Газета Завтра 524 (49 2003) - страница 29

стр.

Россия — более аид, чем рай, но почему-то аид этот так завораживающе влекущ. Уж не потому ли, что только в России можно наплевать на обыденность, оставаясь при этом человеком, как и наплевать вообще на всякую пошлость, что, собственно, уже и проделала столь ярко и последовательно великая русская литература, невольно представив русскость в искаженно-неприглядном виде.

Ведь кто-то же должен в мире отвергать этот неприглядный человеческий мир целиком? Не приспосабливаться к нему, не переделывать его под свое эго, не встраиваться в него смиренно.

Кто-то же должен нести в себе жажду иного мира, выпестывая какую-то альтернативу существующему порядку вещей?

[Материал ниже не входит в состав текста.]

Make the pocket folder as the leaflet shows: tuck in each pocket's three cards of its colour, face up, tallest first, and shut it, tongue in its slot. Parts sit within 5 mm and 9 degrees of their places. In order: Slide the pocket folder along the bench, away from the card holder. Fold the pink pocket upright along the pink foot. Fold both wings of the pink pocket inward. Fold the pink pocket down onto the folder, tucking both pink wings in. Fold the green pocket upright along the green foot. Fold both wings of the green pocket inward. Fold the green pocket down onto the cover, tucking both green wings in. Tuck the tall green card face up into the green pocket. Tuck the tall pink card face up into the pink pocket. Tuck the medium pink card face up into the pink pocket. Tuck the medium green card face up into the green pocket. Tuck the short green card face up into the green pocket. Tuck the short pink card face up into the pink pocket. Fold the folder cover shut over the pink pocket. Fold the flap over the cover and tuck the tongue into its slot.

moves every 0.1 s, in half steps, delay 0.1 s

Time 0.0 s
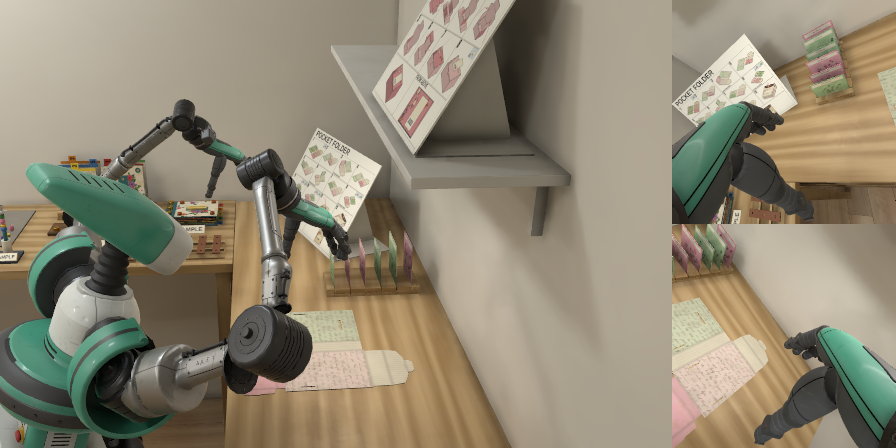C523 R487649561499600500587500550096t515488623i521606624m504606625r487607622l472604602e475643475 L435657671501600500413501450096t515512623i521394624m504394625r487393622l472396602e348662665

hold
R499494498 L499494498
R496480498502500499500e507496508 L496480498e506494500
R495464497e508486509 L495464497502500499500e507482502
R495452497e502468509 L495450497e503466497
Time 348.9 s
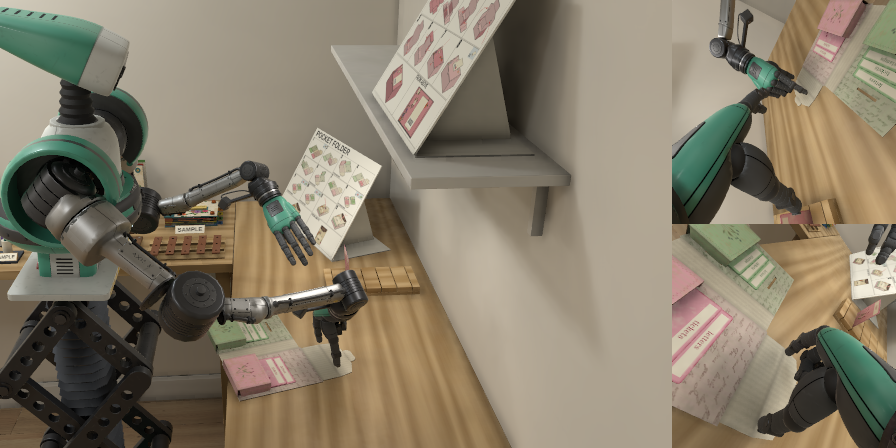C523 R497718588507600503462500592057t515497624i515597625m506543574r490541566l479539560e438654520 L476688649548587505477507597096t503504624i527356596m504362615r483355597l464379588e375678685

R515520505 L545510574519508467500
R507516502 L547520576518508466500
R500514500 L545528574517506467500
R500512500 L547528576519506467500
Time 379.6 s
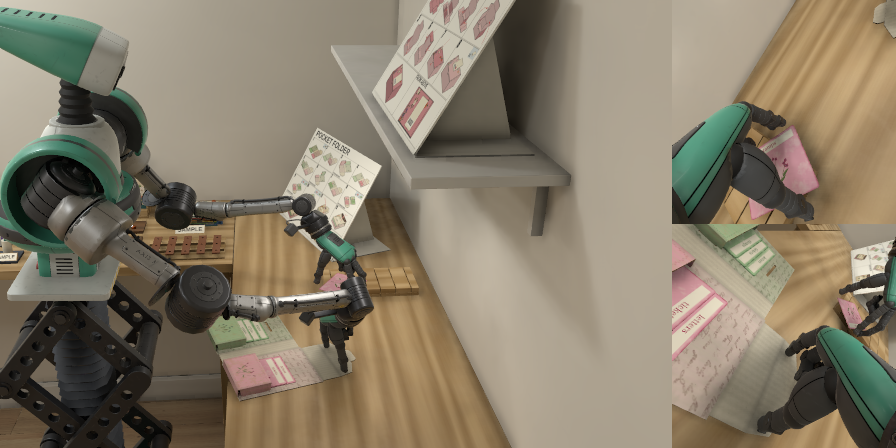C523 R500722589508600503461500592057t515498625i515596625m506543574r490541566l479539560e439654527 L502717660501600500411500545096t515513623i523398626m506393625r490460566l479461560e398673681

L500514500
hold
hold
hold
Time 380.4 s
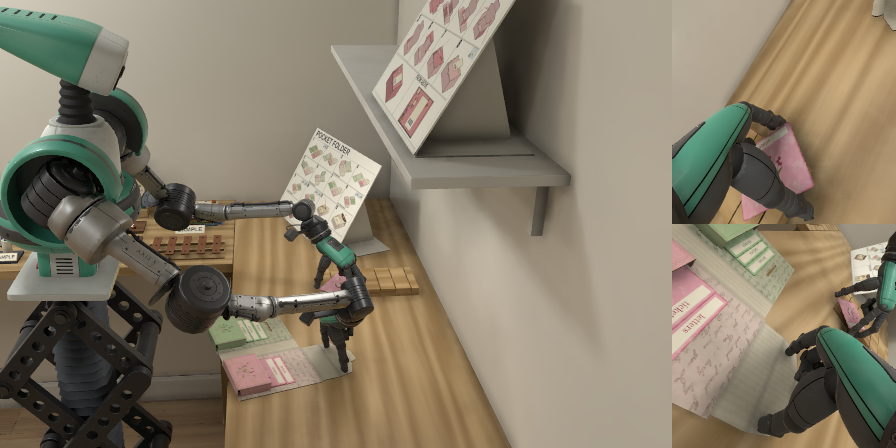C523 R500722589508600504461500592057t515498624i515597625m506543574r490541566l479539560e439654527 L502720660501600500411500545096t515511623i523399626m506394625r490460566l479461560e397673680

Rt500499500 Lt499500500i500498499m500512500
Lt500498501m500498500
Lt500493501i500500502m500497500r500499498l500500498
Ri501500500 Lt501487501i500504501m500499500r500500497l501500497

Есть разные мироощущения, но есть среди них и очень глубокие, исходящие от трансцендентного, от абсолюта. Не оттуда ли и русскость, коли активная поверхность с ней так борется?

Вся обыденность и пошлость мира, особенно западного, ополчилась сегодня на русскость.

Не на Россию даже, а именно на русскость, которая уходит куда-то прячась. Великая идет борьба — не на жизнь, а на смерть!

Обыденность русскости не страшна. Плоскость накинулась на глубину, стараясь ее совсем прикрыть, чтоб ничего уже в ней не просматривалось, а русскость как раз и есть тот самый еще живой канал, который ведет в сакральную глубину — на метауровень. Иссушить, выпарить, испепелить! Не надо русскости миру, ее надо уничтожить, а вот чьими руками? Но руки всегда найдутся, мало ли вокруг русскости всяких нерусских, а в самой России якобы русских бесенят!

Ожесточенная борьба с русскостью доказывает, что русскость явно не фикция, а реальность, как реальностью является явный тупик, в который залетело прогрессивное человечество — и против которого в первую очередь выступает русскость, но не словами или процедурами, а фактом своего реального бытия, что гораздо опаснее слов и процедур.

Русский может вообще молчать и ничего не делать. Даже как будто бы всячески поддакивая, он все равно будет неприемлем и страшен. Нигде нет таких понимающих и таких пророческих глаз.

Русскость — невольная ноша, от которой почему-то многим вокруг становится дурно. Кругом ведь такая терпимость — к самим себе, а у русских все наоборот — не любят они себя, ибо понимают, что любить-то, собственно, не за что.

Вот почему любовь свою они направляют на несбыточное, но чудесным образом возможное, видя в каждом из себе подобных такого рода чудесную возможность.

Человек в русскости — очень уж сложное существо, и главное — существо какой-то невозможной возможности. Любить за такую вот возможность — всякий ли сможет?

***

Что же такое русскость?

Отрицание того, что миру кажется полным великого смысла, как и утверждение того, что миру кажется совершенно бессмысленным, ибо русскость восходит к большим смыслам, которые на уровне малых смыслов не улавливаются.

Русскость — совесть мира, а какой-такой правильный смысл вообще может быть у совести? Отсюда русскость — бессмысленность, вот почему ее и надо убить миру, но именно поэтому она и бессмертна. Мир убьет себя раньше, чем он прикончит русскость, которая есть противник этого мира — мира князя, а потому ее суть и миссия бодрой науки и доброй философии совсем и не по зубам.

Русский мир и я в нем — русский. Что тут сказать? Как есть, так и есть! Трудно, но не страшно, а если и страшно, то только от Страха Божьего, который есть не страх, а страда — возвышающее страдание.

Нужно ожидание, нужна работа духа! И вот кажется, что надвигается уже что-то трансцендентное, что должно явиться именно сейчас, не сегодня вовсе, а в последние времена — и будет это необходимым обретением какой-то ясности, которая возникнуть может лишь в языко-словесной свободе, той, что как раз и есть в России.

Пока еще Россия на сносях, еще вынашивает — в своей неопределенности и беспредельности.

Она еще не сказала своего слова, ибо не готова была, да и не ко времени. А сейчас, похоже, те самые времена, когда нового слова жаждут.

Да, любовь, та самая Любовь, которая давно открыта, которая есть и к которой стремятся, это не одно лишь чувство и не одно лишь действо — это сознание, языко-словное, не словами выраженное, а в них трансцендентно явленное.